Le palmarès est formel. Le Neuchâtelois a remporté la descente à Wengen en 2004… sur la piste de Garmisch.

par
Laurent Guyot
Sur la plaque où figurent les noms des vainqueurs du Lauberhorn, Viktor Gertsch, président du comité d'organisation, montre le nom de Didier Cuche.

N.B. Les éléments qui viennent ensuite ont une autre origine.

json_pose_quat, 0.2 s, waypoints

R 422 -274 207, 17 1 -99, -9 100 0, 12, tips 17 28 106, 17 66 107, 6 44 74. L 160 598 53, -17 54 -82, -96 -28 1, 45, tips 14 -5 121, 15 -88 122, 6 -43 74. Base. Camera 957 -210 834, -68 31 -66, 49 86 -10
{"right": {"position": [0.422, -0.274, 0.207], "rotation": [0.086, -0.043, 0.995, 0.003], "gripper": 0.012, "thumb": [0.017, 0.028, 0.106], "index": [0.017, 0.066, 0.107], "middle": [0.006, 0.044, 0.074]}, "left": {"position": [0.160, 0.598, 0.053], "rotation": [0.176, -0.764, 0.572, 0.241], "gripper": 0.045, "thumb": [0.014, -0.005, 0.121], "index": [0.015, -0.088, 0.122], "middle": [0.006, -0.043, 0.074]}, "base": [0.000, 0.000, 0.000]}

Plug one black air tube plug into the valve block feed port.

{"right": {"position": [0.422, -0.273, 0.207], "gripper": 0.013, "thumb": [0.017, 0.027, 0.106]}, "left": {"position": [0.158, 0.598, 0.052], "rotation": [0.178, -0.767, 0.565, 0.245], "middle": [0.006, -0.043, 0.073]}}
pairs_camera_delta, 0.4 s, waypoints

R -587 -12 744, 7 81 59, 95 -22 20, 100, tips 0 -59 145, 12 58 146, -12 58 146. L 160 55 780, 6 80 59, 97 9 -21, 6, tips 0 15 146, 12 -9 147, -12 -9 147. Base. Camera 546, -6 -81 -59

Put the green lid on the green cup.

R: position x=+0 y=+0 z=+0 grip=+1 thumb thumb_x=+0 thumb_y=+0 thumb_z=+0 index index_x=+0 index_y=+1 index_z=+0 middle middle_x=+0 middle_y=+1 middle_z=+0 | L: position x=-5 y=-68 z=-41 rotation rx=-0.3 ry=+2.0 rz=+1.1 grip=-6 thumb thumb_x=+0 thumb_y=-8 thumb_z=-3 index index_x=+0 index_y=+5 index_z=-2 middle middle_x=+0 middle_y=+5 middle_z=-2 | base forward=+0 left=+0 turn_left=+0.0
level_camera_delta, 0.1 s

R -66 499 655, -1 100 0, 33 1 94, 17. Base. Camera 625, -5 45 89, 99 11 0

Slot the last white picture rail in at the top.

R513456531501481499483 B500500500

Sur la plaque où figurent les noms des vainqueurs du Lauberhorn, Viktor Gertsch, président du comité d'organisation, montre le nom de Didier Cuche.

Urs Lindt

Le doute a cédé la place à la certitude. Didier Cuche est le vainqueur d'une descente des épreuves des courses internationales du Lauberhorn. Et son nom demeurera à jamais dans le livre d'or des compétitions. Non pas pour avoir gagné une descente du super-combiné ou en raison de ses six top 10 dont pas moins de trois 2es?places signées depuis qu'il s'est élancé la première fois sur le légendaire tracé le 16 janvier 1998. Non, Didier Cuche figure bien comme étant le gagnant de la descente 2004 disputée à… Garmisch sur le monument érigé en bordure de la place principale de la station où les vainqueurs sont fêtés, à chaque fois, comme des héros par des milliers de fans.

Viktor Gertsch, président du comité d'organisation, le confirme en montrant de son doigt la ligne réservée au sportif suisse de l'année 2011. «Sur cette pierre, nous n'avons pas pu ajouter un petit chiffre ou un astérisque. Mais dans le palmarès officiel, la précision est de mise. Ce n'est pas le seul dans ce cas puisque Bernhard Russi a gagné le Lauberhorn sur la First de… Grindelwald faute d'un manteau neigeux suffisant chez nous.»

Le fils d'Ernst Gertsch (1900-1986), père des courses du Lauberhorn, se rappelle bien de ce succès conquis avec la manière devant Daron Rahlves et Stefan Eberharter. «En 2004, nous avons dû annuler la descente pour des raisons atmosphériques. Seul le slalom s'est disputé chez nous. La FIS a replacé la course à Garmisch. Comme nous entretenons de bonnes relations avec les organisateurs, ils ont accepté de mettre notre nom pour une épreuve se disputant sur la Kandahar. Je me suis donc déplacé dans la station bavaroise pour remettre le trophée à Didier. Il s'agit comme pour tous les vainqueurs à Wengen d'une channe valaisanne. Et je m'étais permis de lui dire que je lui en redonnerai une seconde mais à Wengen cette fois.»

Viktor Gertsch aime les Didier

Après une journée passée à contrôler les préparatifs sur la plus longue piste de descente de Coupe du monde (4455?mètres), Viktor Gertsch loue les mérites du skieur des Bugnenets. «A mes yeux, c'est l'un des plus grands descendeurs de tous les temps que ce soit en Suisse ou dans le monde. Et pas seulement parce qu'il aime Wengen et mériterait bien de gagner ici mais parce que Didier Cuche est un compétiteur attachant, un gentleman au bénéfice d'une expérience unique. S'il demande quelque chose lors de son passage sur la piste, nous vérifions et répondons à son souhait en cas de besoin.» Le président du comité d'organisation se réjouit déjà d'accueillir les deux Didier dans son jardin. «Cuche et Défago donnent beaucoup au ski suisse. En plus, ils s'expriment les deux en français et en allemand. Des ambassadeurs de cette qualité, il y en a peu en sport et il s'agit d'en profiter.»